Humans and computers are fundamentally different, and it matters. You can't conclude that because it works for one, it will fork for the other.

the difference is that an machine analysis is necessarily limited and can't account for all the factors that make a text interesting. so it is possible that this analysis rejects texts that would not be rejected by a human.

it is objective but potentially biased. and it could even be discriminating if the input for this tool isn't diverse enough. but these are the issues that can go wrong with any use of technology, and we have seen many examples of that happening. however i don't think that is problematic if writers use it to analyse their own texts in comparison. it is however a serious issue if publishers use it to decide what to accept

Again, I don't particularly care about whether this is allowed to exist, I'm just here to laugh at the mindset that lead to it being created. But sure, I can see this being used in harmful ways.

> It seems the project was about analyzing books, not about producing new books. How is that hurting the authors?

"Vivid books are really in this year, we're gonna have to ask that you aim for a Vividness(tm) of 85 or above."

"US books have 15% more adjectives, clearly this is proof of our superior detail-oriented work ethic!"

"What does the rise in Emotion(tm) have to say about the decline of society?"

So if I understand you correctly, you're saying that we should not create "metrics" for anything because said metrics could be misused by clueless people?
The analysis is cool. The problematic thing is what would have happened next, if this tool turned out to be any good.

Publishers rejecting manuscripts because "this years trend shows customers are looking for vividness in the 70+ percentile, your book is only at 55". Everything becoming the same style. If you thought Hemingway, Joyce or Nabokov had it bad with rejections, there'd be zero chance for actual innovative writing to break through the walls of The Algorithm.
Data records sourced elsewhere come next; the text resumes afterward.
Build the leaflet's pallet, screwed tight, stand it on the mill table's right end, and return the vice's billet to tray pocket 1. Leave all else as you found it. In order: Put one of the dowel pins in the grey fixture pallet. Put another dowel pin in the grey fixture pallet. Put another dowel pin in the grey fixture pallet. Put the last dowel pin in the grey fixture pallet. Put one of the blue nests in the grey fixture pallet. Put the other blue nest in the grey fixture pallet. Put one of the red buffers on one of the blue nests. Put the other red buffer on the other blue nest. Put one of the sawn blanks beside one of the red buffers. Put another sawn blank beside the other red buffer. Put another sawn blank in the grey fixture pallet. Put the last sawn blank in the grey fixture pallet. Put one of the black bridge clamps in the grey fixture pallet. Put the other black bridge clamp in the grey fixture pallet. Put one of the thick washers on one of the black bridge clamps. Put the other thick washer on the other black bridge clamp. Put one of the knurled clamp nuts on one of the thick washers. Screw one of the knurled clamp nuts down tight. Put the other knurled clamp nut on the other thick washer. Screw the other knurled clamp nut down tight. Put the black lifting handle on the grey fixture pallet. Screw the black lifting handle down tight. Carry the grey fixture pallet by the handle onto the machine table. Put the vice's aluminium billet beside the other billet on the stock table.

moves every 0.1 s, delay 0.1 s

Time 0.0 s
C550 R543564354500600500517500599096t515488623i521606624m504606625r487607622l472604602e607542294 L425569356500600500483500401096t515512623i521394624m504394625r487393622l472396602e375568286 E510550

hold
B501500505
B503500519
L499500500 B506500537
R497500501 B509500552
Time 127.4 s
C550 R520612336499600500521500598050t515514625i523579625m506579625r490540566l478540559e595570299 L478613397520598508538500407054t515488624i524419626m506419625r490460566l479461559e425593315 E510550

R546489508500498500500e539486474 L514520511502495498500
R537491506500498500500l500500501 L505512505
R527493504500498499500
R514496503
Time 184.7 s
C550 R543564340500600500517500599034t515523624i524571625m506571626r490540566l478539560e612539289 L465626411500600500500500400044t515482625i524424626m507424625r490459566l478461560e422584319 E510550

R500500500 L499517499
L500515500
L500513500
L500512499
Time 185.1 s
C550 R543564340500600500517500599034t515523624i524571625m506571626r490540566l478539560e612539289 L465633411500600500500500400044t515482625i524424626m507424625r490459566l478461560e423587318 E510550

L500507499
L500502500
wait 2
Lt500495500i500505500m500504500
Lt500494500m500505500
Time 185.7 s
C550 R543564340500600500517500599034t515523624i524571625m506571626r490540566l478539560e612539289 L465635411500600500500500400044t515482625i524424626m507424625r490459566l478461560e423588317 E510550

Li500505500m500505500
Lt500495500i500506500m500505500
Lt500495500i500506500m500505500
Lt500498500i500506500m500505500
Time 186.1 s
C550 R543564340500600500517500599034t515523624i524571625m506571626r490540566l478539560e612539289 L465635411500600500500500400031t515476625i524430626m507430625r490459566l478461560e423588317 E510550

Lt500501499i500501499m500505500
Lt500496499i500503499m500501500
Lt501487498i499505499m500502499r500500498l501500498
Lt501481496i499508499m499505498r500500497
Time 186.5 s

Joyce should have had more rejections, but that’s just my personal opinion
> Not everything can be meaningfully quantified.

Sure, but written words _can_ be meaningfully quantified. We have been doing that for thousands of years. Starting with numerology and other mystical/religious beliefs, poem metrics, stylometry, crypto analysis, stroke counting, to name a few.

> Not everything needs to be.

Why not?

> Honestly, this is the really offensive part of the article.

I would argue that "Offensive" is either hyperbolic or you've used the wrong word.

> the idea that it's, in any way, shape, or form, useful is bafflingly laughable.

I don't know if it's useful because I never tried it. I might harbour my doubts but I'd like to find out. This is how I approach new things.

If you don't find it useful, don't use it. But why get outraged about something that others find useful? It's clearly a tool that other writers were positive and excited about. Why not let them have it? If you don't find those quantifications meaningful, so be it. You don't need to use it. Why force your opinion on others?
Simple. Just allow an opt-out for Authors or Publishers. Then only interested parties will comprise of and make use of the service, like you want.